How a Customer-centric Approach Accelerates B2B Payments

Dimitri Raziev13 Jul 20214 mins

To reduce the Days Sales Outstanding (DSO) and speed up the collection process of your invoices, it is useful to look at your customer base from different angles. Dividing your customers into different categories based on their payment behaviour, industry, or risk level can be very rewarding for driving B2B Payments.

The following are some of the customer-centric strategies to ensure faster collections.

Augment the invoicing method

Some organizations prefer to have the hardcopy invoicing technique, while others prefer the online means through emails and SMS. On the other hand, a majority of consumers tend to make payments after the invoice has been received. Therefore, ensuring that the finance team sends an invoice early enough requires quick invoicing techniques such as eInvoicing.

This then translates to quick payments that in turn, yield reduced cash-flow problems. Advantages of using mails and other forms of electronic invoicing include speed, traceability, reduced cost, and security. European Commission strongly supports the mass adoption of electronic invoices and regularly studies the savings effects for mass adoption.

Kolleno not only will allow you to send eInvoices, but our AI-powered algorithms will also suggest the perfect timing and will send invoices to your clients using the most appropriate tone-of-voice.

Analyse the Payment Method

Some forms of payment, such as check payments, have a wide gap between the time of initial payment to the moment the cash is posted. This should be a major concern to the financial team. It is vital to ensure that the customers using this kind of means are categorized into one bucket. While those that utilize efficient digital means like credit cards are in different buckets.

Give priority to the customers who make instant payments through digital techniques.

Kolleno Payments Portal not only offers your clients multiple payment options but will also offer payment plans for the customers who are delaying their invoice payment.

Use Analytics to Classify the Customers

Despite a good trend in payment from clients to a business, there is still a need to keep track of the payment behaviour and classify the customers according to the time they take to settle the transaction.

A very good tool to help speed up your collections period is to make Accounts Receivables Aging Reports. Aging Reports will give you a flash understanding, what is your weak link. The procedure is simple- you have to take a note of the time you receive the payment from each customer and see what is the overall picture. You can divide the payment period into 0-30 days, 31-60 days, and so on. The report shows how different industries get paid- the majority see their payments quite late. This can hurt the cash flow of your business greatly.  

Currently, the financial teams have found analytical tools that are very sensitive to the behavior of customers. From this, they can decide on which clients to give a call first before the other and can be used in future financial planning.

Analyse the Past Behaviour of a Customer

Some clients tend to take longer durations to make payment and they form a kind of late payment routines. For instance, the organizations that deal in a variety of stock or commodities may themselves encounter later payments. At the initial stages, identifying such traits is so hard but with the subsequent transactions, their trends can be noticed.
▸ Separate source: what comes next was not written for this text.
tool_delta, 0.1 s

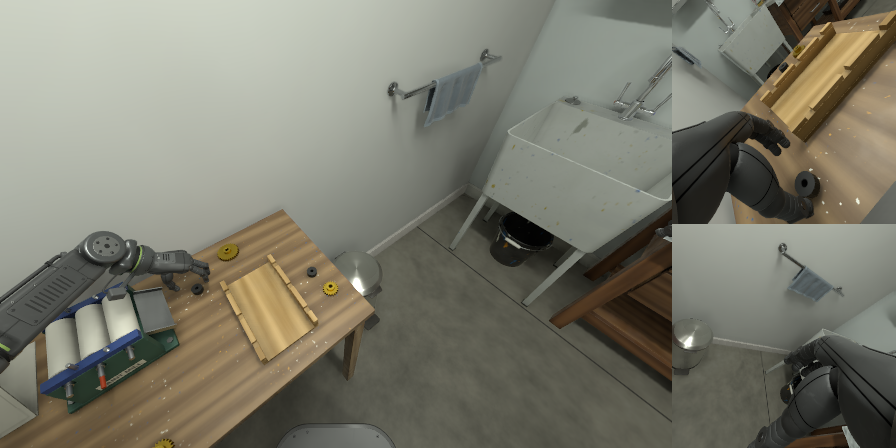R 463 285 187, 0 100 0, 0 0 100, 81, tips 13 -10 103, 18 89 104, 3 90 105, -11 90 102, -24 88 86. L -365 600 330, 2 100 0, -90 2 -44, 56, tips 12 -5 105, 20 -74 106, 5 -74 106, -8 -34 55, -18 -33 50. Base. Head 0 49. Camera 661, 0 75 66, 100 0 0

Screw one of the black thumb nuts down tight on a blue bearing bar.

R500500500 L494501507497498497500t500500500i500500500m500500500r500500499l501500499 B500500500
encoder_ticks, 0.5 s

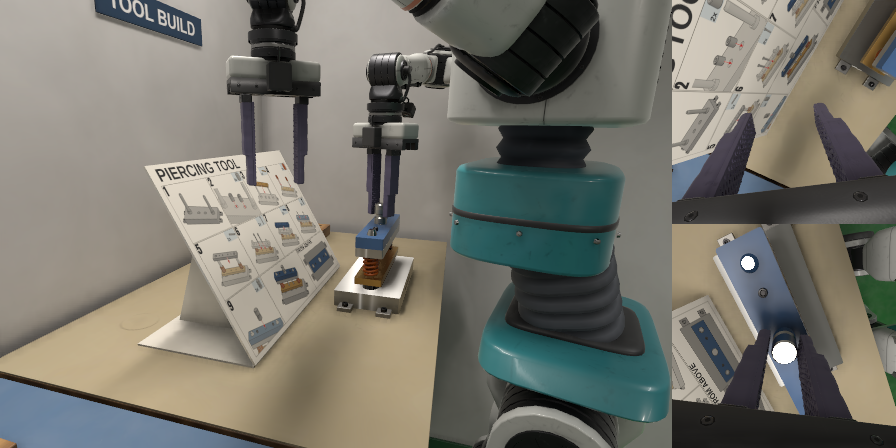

This defect can often be resolved by subtle decisions that involve categorizing the customers in different buckets according to their past behaviour and tendency to bring bottlenecks.  Furthermore, separate the ones that are quick to make payments for the effective cash flow of a company.

We at Kolleno understand that different industries need a tailored approach when it comes to the collection processes. Our algorithms are designed taking in mind the specifics of architecture, construction, facilities management, healthcare, legal, and utility industries.

Categorise Your Customers

Some customers are associated with higher risks as compared to the rest. For example, a large corporation that is reputable and with a large base of fixed assets. They pose lesser risk to the cash flow as compared with start-ups that have not even reached their break-even point.

Therefore, chasing the invoices of the riskier customers has more priority than that of the more reputable ones. However, this task may be very daunting. It can take a lot of your employee’s time away from their core responsibilities. Kolleno AI-powered collections software will categorise clients into different risk categories and will contact them in accordance with the best collections practices.

Conclusion

Cash flow is very important for an organisation especially those more concerned about their scalability. Proper analysis, as well as accurate information on the cash flow, can be very important for a firm for its general growth. Focusing on consumer behaviour is the best approach to optimising the cash flow within an organisation.